Alors que les catastrophes naturelles s’intensifient et à la veille de la COP29, l’Insee a publié une évaluation des coûts économiques du réchauffement climatique pour la France. Des milliers de milliards d’euros sont en jeu pour la décarbonation de l’économie et les dommages environnementaux accumulés depuis l’ère industrielle, plaçant les finances publiques et les ménages devant des défis inédits.

Le coût historique des émissions de CO₂

À quelques jours de la COP29 en Azerbaïdjan, l’impact financier du changement climatique est de plus en plus palpable. L’Insee a présenté une « comptabilité nationale augmentée » intégrant des indicateurs climatiques inédits. Cette nouvelle approche comptable vise à estimer les effets économiques des émissions de CO₂, incluant à la fois les « émissions importées » générées par la consommation française de produits étrangers et les « émissions exportées » non comptabilisées.

L’étude révèle un chiffre impressionnant : depuis l’ère industrielle, la responsabilité de la France quant au réchauffement climatique représenterait près de 7.000 milliards d’euros. Rien qu’en 2023, l’empreinte carbone française aurait coûté 113 milliards d’euros, une facture qui se décompose en coûts directs des émissions de CO₂ et en impacts secondaires, tels que la perte de productivité agricole et les dépenses liées aux catastrophes naturelles.

Jean-Luc Tavernier, directeur général de l’Insee, a souligné lors d’une conférence que ce nouvel outil permettrait de « pousser les frontières de la comptabilité nationale », en prenant en compte les coûts environnementaux. Si ces indicateurs ne se substitueront pas au PIB, ils fourniront des informations essentielles pour évaluer la politique climatique du pays.

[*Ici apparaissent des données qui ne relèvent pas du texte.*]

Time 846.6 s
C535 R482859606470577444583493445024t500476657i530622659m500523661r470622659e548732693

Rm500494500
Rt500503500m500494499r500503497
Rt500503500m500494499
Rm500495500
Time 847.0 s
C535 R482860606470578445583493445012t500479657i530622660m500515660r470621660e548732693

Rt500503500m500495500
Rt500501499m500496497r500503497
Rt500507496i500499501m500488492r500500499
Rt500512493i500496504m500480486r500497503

Des pertes économiques en cascade

Pour atteindre la neutralité carbone en 2050, la France devra mobiliser 929 milliards d’euros, selon l’Insee. Ce montant, qui intègre les objectifs de la stratégie nationale bas carbone (SNBC), représente une pression budgétaire sans précédent, avec des investissements estimés à 70 milliards d’euros par an jusqu’en 2030. Le rapport Pisani-Ferry et Selma Mafhouz avait d’ailleurs mis en avant ces besoins de financement dans un contexte économique tendu, où l’État cherche à réduire ses dépenses publiques.

Les restrictions budgétaires adoptées par le gouvernement Barnier compliquent toutefois la mise en œuvre de cette transition. Les coupes drastiques prévues dans le ministère de la Transition écologique ont suscité de vives tensions au sein de l’exécutif. La ministre Agnès Pannier-Runacher a notamment pris position pour défendre les crédits alloués à son ministère face aux exigences de rigueur budgétaire. Parallèlement, le débat parlementaire s’intensifie autour de la fiscalité des grandes entreprises et des ménages les plus aisés, alors que de nouvelles sources de financement sont nécessaires pour soutenir la transition verte.

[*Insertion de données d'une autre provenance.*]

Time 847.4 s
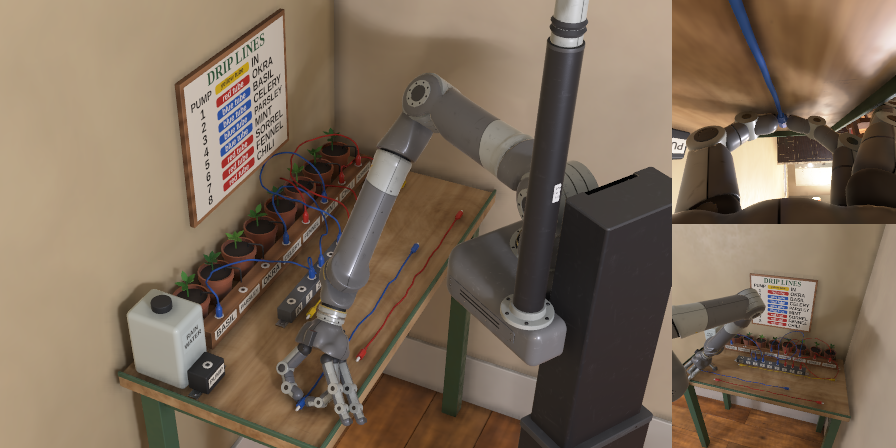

Les dommages associés aux émissions françaises en 2023 se sont élevés à 94 milliards d’euros. Cette estimation intègre les impacts environnementaux directs, mais aussi les dépenses pour respecter le budget carbone, c’est-à-dire le seuil d’émissions permettant de limiter la hausse des températures. Si l’on ajoute les effets sur la santé et la mortalité, l’impact pourrait grimper à 127 milliards d’euros, un coût qui inquiète les responsables financiers de l’État.

Dans ce contexte, la Banque centrale européenne (BCE) envisage de soutenir l’économie en assouplissant sa politique monétaire, ce qui pourrait soulager les entreprises et ménages. Cependant, la transition vers une économie décarbonée nécessite des financements pérennes et des réformes profondes. La France se trouve ainsi confrontée à un dilemme : maintenir une politique budgétaire stricte tout en finançant l’urgence climatique.